Team 7

Gregory Teng, Audrey White, Jillian Tan, Gabriela Fragozo

Introduction

ALS (Amyotrophic Lateral Sclerosis) is neurodegenerative disease that affects both the brain and locomotor functions. It attacks the nervous system and primarily causes muscle weakness which in turn can visibly seen through failure in physical movements. This deterioration of muscle movement can ultimately impact walking, swallowing, and even breathing. Medication breakthroughs have been created to slow down its symptoms or relieve some of its discomfort but ultimately there is no cure. Our research purpose is to investigate specific fly genes present in ALS to study its effects on fly behavior.

Our Gene

UAS-NRX-1 (aka "Dark Enlightenment")

We chose NRX-1 based off the Catanese dataset (significant gene data set was FUS) as well as how well NRX-1 presented in ALS. Specifically, we looked at the Average Expression, t-value, and the adjusted p-value. NRX-1 was also extremely attractive to us given its pronounced presence in Drosophila, especially since Neurexin (NRX-1) is required for synapse formation as they are polymorphic cell-surface adhesive molecules in neurons.

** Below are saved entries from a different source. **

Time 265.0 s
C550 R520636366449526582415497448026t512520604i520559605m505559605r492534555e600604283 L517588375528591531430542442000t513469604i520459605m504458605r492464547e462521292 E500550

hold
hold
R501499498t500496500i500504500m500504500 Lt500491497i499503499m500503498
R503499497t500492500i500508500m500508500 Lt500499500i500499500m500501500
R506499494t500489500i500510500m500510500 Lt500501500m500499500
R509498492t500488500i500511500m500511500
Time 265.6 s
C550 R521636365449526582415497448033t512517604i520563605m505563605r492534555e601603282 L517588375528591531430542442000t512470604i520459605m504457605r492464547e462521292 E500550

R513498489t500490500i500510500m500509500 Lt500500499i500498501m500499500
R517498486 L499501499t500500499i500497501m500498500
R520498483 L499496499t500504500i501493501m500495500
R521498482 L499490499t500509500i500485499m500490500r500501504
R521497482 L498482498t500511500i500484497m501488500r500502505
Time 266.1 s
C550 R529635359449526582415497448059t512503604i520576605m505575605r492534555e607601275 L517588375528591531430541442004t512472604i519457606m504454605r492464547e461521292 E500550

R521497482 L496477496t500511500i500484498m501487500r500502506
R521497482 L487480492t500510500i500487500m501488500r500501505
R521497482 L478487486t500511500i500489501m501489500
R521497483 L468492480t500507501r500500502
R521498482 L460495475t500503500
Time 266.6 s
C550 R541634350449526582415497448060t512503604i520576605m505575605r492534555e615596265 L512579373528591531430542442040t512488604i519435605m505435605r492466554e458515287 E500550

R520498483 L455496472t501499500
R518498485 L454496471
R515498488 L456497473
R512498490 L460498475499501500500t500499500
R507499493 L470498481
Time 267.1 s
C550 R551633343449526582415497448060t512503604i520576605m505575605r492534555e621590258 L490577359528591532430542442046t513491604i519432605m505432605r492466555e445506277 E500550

UAS-NRX-1 Data Set from Catanese Data Set for FUS

log2FC: -0.812275482191826 (Log2 fold change indicating the change in expression level between conditions, with a negative value suggesting downregulation)
AveExpr: 9.39623236742402 (Average expression across all samples. Point of reference for comparing expression levels across different groups)
t: -5.39052572208626 (t-statistic value from the differential expression analysis. Negative value suggests that NRX-1 is expressed at lower levels than the ALS group)
P.Value: 1.20746E-07 (P-value, indicating the significance of the observed change in expression. Suggests strong evidence against null hypothesis)
adj.P.Val: 0.000592417 (Adjusted P-value, correcting for multiple testing. Still suggests strong evidence against null hypothesis)
B: 4.87995360509972 (B statistic, a measure of the log-odds that the gene is differentially expressed. Suggests stronger evidence that the gene is differentially expressed between control and ALS groups)

UAS-Raptor

We originally chose Raptor as our gene of interest due to gene importance in neuronal activity however we changed our gene of interest due to lack of data statistics supporting Raptor. Raptor is a key part of the rapamycin complex 1 (mTORC1) and is found to play a role in cell growth, protein synthesis, and autophagy. These are all traits of neurons that ALS directly affects.

Genotypes

The parents we used for our gene of interest were vglut-GAL4/vglut-GAL4, +/+ and +/+, UAS-NRX-1/UAS-NRX-1

which is shown in the punnet squares below.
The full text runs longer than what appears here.